HE aquín una nueva prehistoria, una nueva cueva de Santimamiñe en la que las familias en dificultades se arremolinan en el corazón de un mismo refugio para alcanzar la subsistencia. Basta el aleteo de la imaginación para pensar en algo así al recibir la noticia de la existencia de un piso piloto cuyas zonas comunes comparten varias familias desahuciadas. Pinturas en las paredes, reuniones a la hora de comer en grupo (en tribu, decíamos al referirnos a aquellos primeros moradores de la tierra...), lucha por la supervivencia al salir de la gruta. Las cosas, como ven, guardan cierto parecido.

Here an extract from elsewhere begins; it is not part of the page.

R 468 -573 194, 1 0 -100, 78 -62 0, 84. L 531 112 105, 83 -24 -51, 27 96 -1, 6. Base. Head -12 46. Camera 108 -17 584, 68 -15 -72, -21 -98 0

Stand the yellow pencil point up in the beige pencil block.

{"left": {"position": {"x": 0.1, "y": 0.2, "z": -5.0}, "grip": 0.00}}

No se trata de una comparación con ánimo de ofensa, ni para los receptores de este servicio ni para quienes les ofrecen tal salida. Es la constatación de una realidad social, de una verdad que no puede considerarse como un retraso de la civilización sino como una solución de urgencia, enriquecida con una serie de enseñanzas para que la gente que se ve desorientada aprenda a volar por su cuenta. Ese es, al parecer, el deseo de la inmensa mayoría de quienes se acercan a esta vía de escape: convertir esta solución en una estación de paso.

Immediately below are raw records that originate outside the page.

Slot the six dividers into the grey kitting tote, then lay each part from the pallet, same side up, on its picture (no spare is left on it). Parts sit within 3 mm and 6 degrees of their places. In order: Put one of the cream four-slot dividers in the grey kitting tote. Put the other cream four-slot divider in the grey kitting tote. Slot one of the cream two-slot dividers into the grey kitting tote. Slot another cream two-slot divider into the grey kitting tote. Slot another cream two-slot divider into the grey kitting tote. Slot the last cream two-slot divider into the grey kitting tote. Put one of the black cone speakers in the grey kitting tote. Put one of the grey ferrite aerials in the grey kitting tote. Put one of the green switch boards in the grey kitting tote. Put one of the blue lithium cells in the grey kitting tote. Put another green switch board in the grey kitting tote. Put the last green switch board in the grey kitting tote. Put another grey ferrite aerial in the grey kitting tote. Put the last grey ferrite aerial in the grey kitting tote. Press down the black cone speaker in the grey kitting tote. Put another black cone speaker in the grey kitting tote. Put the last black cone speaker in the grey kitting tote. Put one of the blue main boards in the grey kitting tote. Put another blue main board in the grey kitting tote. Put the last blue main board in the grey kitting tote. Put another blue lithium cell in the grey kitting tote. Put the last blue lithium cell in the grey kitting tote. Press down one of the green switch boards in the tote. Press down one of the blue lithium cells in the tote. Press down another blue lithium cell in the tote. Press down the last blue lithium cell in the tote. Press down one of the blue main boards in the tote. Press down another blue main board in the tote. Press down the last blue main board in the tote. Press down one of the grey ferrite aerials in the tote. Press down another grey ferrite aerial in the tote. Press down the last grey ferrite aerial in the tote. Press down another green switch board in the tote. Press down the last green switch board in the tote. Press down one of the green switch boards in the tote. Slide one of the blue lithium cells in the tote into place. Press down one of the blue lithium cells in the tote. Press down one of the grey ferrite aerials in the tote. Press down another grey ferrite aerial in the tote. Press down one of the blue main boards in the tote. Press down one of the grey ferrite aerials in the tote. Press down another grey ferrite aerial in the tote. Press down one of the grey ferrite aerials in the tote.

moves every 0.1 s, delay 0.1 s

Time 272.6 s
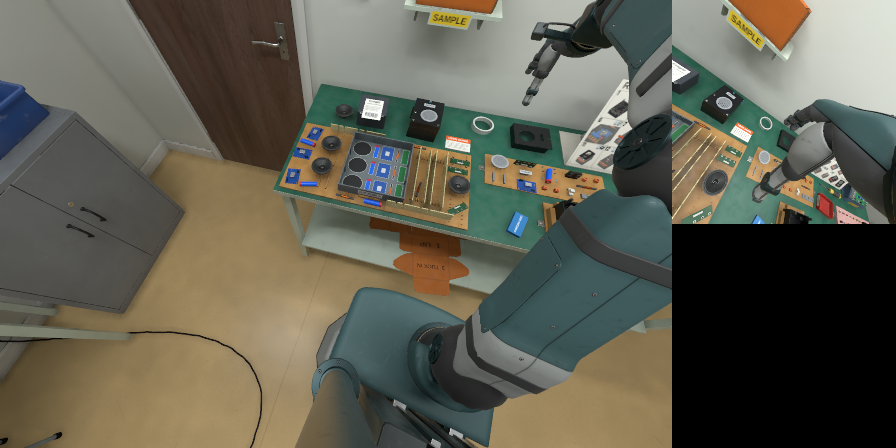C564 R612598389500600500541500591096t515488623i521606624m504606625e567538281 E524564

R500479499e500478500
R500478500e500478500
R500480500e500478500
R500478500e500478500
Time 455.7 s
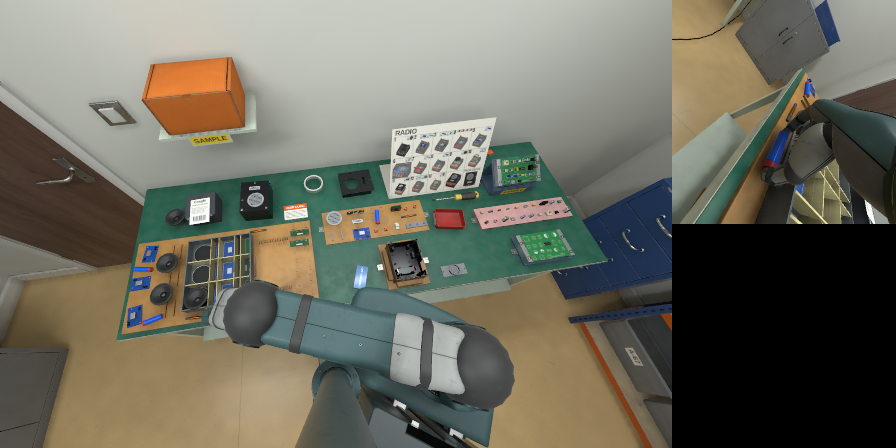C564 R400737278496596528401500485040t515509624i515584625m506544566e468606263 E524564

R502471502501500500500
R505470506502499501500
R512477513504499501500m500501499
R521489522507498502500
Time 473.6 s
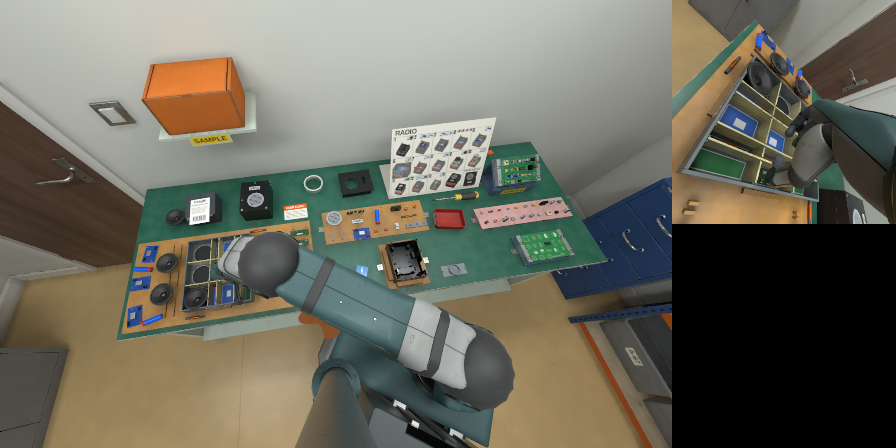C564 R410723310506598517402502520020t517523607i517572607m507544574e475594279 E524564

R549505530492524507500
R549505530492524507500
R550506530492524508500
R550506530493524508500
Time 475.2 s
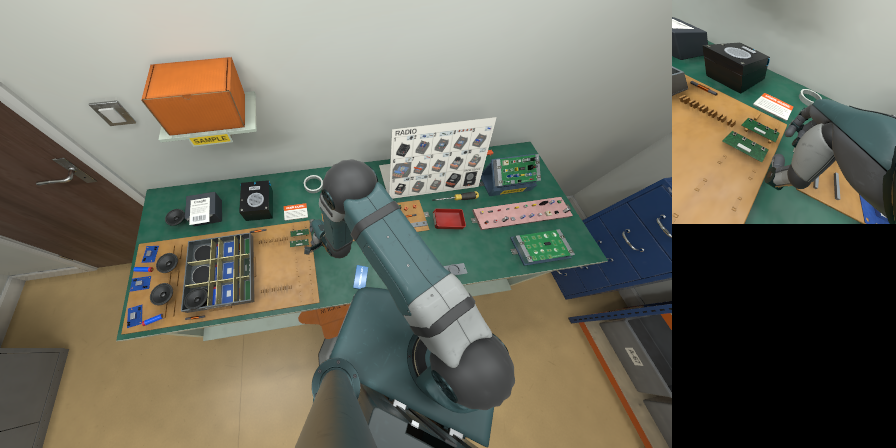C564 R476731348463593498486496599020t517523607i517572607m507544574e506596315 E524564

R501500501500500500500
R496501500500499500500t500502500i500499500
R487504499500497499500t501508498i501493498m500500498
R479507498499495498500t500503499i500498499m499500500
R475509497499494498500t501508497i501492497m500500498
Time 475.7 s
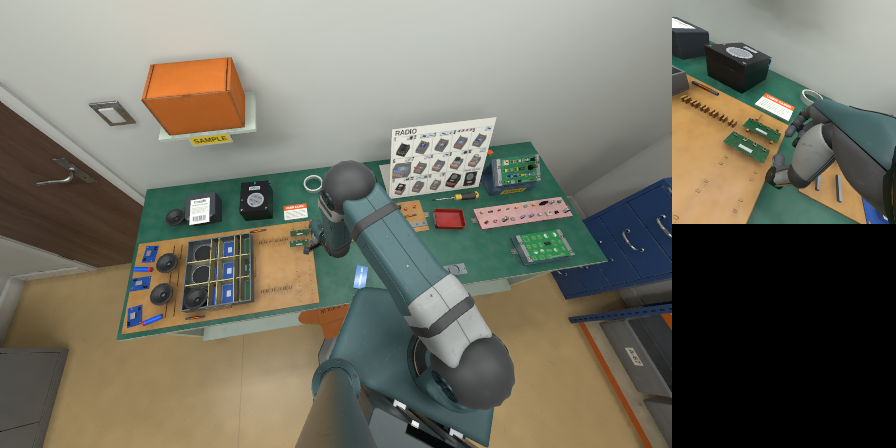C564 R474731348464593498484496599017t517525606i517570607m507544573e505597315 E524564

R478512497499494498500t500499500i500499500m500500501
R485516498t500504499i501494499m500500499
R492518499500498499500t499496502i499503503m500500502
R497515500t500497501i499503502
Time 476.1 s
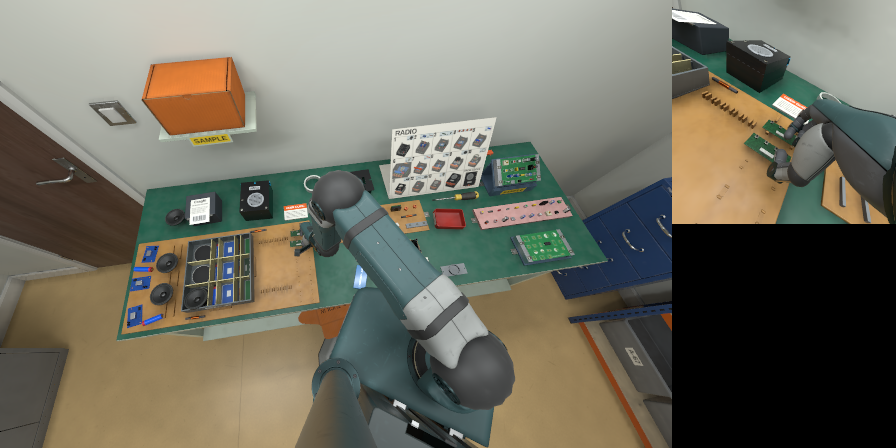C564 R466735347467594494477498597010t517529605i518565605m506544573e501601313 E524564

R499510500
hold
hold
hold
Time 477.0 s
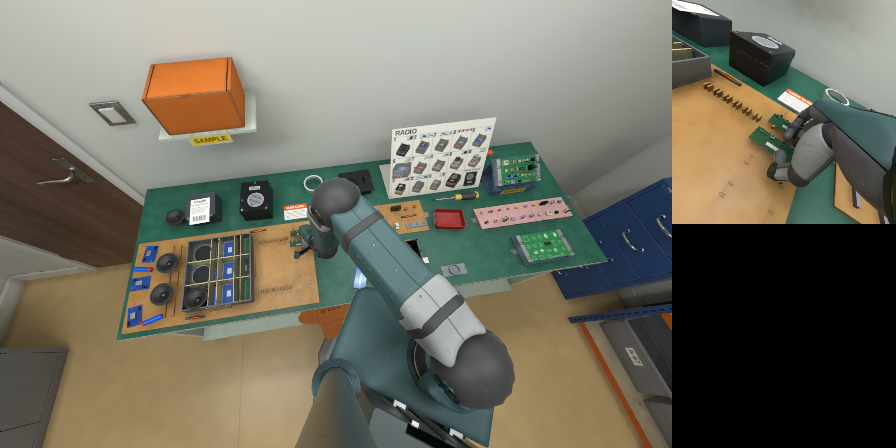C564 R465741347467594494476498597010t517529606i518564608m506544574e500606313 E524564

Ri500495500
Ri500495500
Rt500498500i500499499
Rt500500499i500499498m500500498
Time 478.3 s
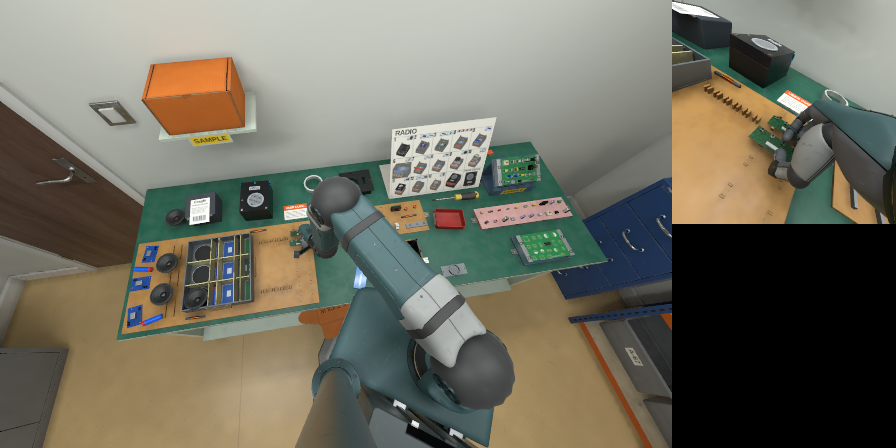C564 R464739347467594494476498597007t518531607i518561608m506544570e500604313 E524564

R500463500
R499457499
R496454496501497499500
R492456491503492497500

Es lógico que así sea porque la única manera de que la fórmula funciona es la de moverse en una organización cerrada y estanca, con reglas y horarios que nadie se puede saltar. Como quiera que se trata, a nada que uno haya vivido en la otra orilla del río, de un estilo de vida un punto incómodo resulta una zona de descanso y formación, si es que se puede decir así. Cómo ir al médico o al colegio, cómo coger un transporte público, qué habilidades tiene cada cual para ganarse la vida con un puesto de trabajo, dónde pueden ir con los niños para darles un punto de distracción en ese universo donde tanto sufren las infancias. Esas son algunos de los aprendizajes que les proponen a los desterrados hijos de Eva.